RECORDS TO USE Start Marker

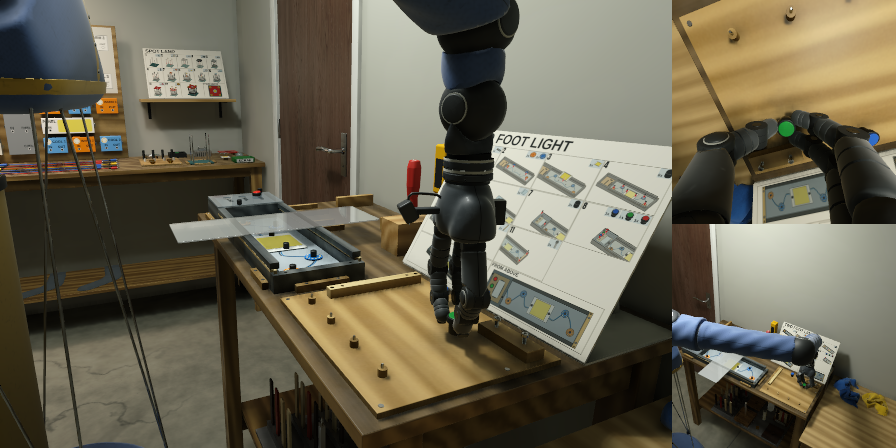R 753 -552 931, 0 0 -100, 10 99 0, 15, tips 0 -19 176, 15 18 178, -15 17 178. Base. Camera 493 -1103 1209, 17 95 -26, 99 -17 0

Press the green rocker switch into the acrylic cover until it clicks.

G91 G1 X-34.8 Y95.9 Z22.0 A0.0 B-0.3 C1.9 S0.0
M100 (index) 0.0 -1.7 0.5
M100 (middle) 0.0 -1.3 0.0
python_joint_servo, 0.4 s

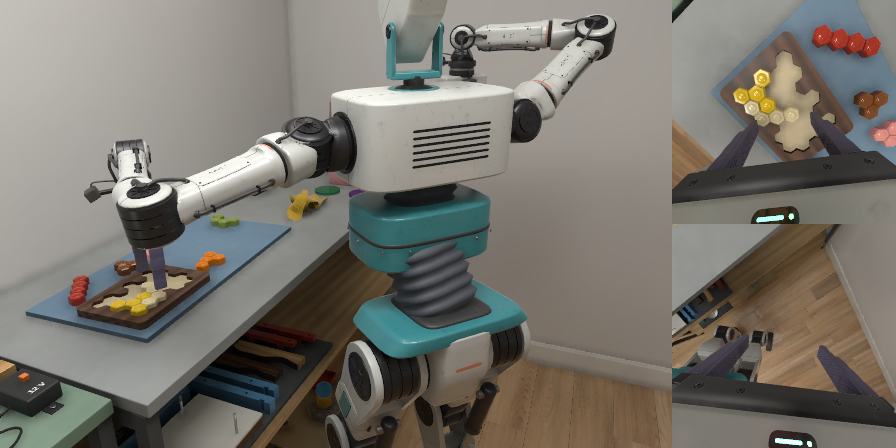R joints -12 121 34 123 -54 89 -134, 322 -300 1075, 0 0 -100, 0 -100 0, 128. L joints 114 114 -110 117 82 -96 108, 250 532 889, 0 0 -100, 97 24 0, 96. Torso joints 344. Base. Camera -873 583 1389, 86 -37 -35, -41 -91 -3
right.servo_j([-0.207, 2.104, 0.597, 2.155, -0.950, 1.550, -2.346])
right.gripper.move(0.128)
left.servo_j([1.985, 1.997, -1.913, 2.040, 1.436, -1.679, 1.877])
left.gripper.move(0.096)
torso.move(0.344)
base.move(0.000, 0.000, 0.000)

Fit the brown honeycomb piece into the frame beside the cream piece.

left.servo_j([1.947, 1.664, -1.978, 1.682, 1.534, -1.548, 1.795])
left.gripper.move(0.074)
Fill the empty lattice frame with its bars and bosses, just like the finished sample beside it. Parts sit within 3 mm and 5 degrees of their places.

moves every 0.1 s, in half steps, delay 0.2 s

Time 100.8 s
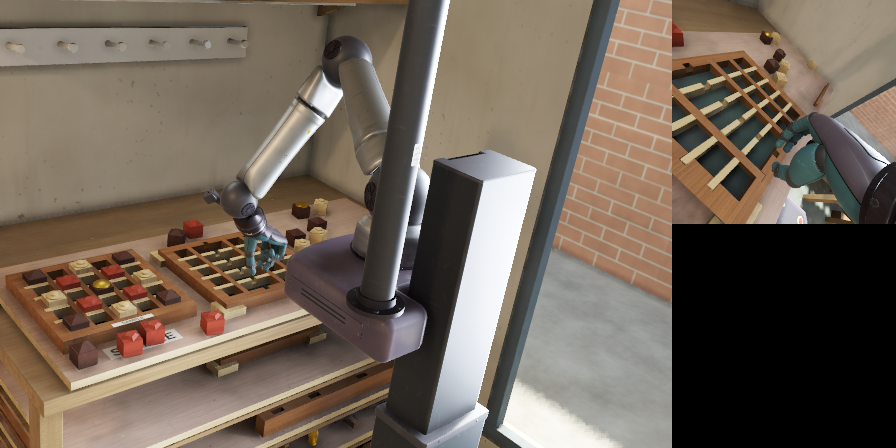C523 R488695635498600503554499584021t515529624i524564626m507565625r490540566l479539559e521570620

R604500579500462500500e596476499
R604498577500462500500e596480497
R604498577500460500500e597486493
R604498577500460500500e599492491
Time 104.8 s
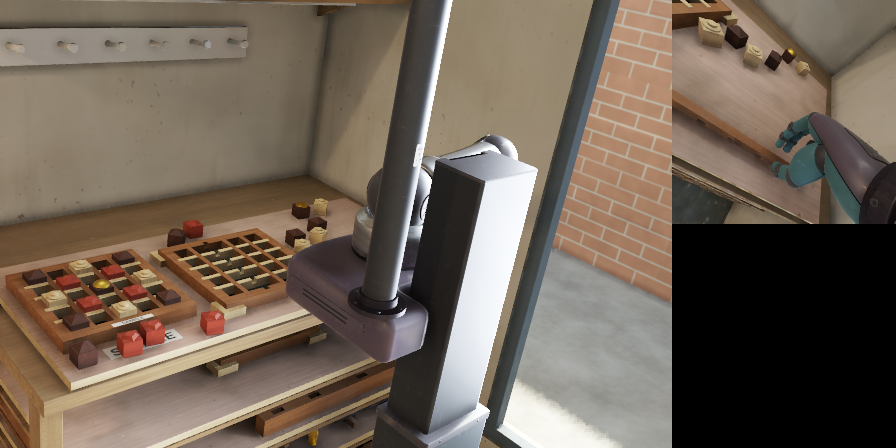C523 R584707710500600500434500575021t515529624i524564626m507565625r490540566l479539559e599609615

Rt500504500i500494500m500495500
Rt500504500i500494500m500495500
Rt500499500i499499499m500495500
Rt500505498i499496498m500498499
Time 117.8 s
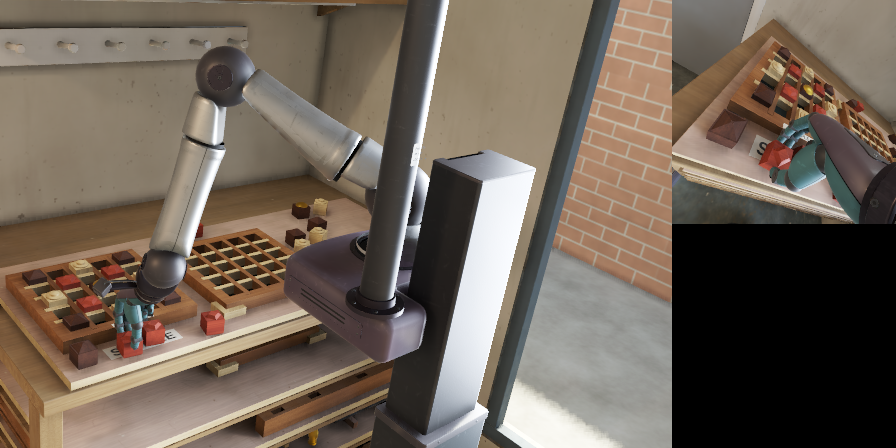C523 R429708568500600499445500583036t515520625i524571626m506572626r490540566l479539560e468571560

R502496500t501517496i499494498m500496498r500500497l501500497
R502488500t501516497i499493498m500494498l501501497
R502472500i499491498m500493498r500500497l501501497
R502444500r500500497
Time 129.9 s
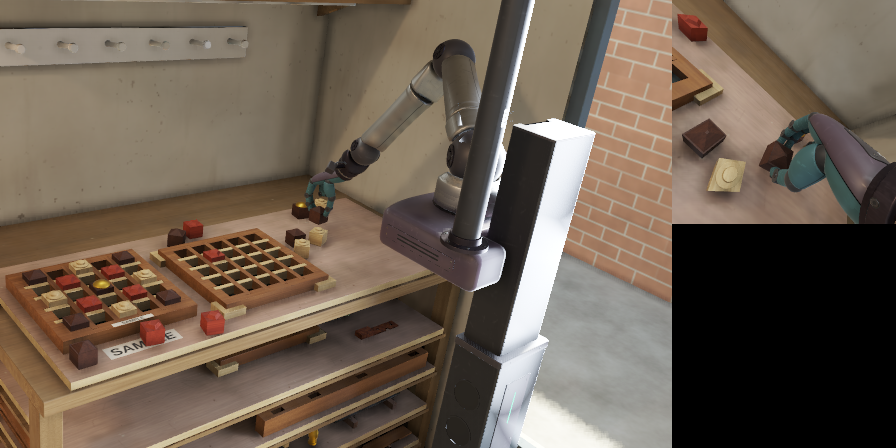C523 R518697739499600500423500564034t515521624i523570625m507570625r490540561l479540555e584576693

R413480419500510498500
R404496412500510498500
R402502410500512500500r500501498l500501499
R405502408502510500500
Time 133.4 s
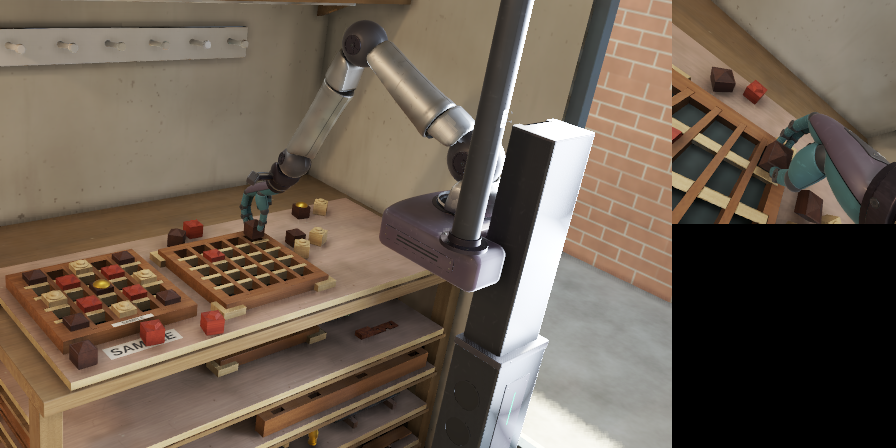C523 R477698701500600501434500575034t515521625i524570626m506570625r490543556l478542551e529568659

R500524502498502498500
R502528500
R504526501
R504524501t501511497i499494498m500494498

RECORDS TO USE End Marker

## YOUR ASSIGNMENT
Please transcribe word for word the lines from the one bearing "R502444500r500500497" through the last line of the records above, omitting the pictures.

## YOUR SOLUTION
R502444500r500500497
Time 129.9 s
C523 R518697739499600500423500564034t515521624i523570625m507570625r490540561l479540555e584576693

R413480419500510498500
R404496412500510498500
R402502410500512500500r500501498l500501499
R405502408502510500500
Time 133.4 s
C523 R477698701500600501434500575034t515521625i524570626m506570625r490543556l478542551e529568659

R500524502498502498500
R502528500
R504526501
R504524501t501511497i499494498m500494498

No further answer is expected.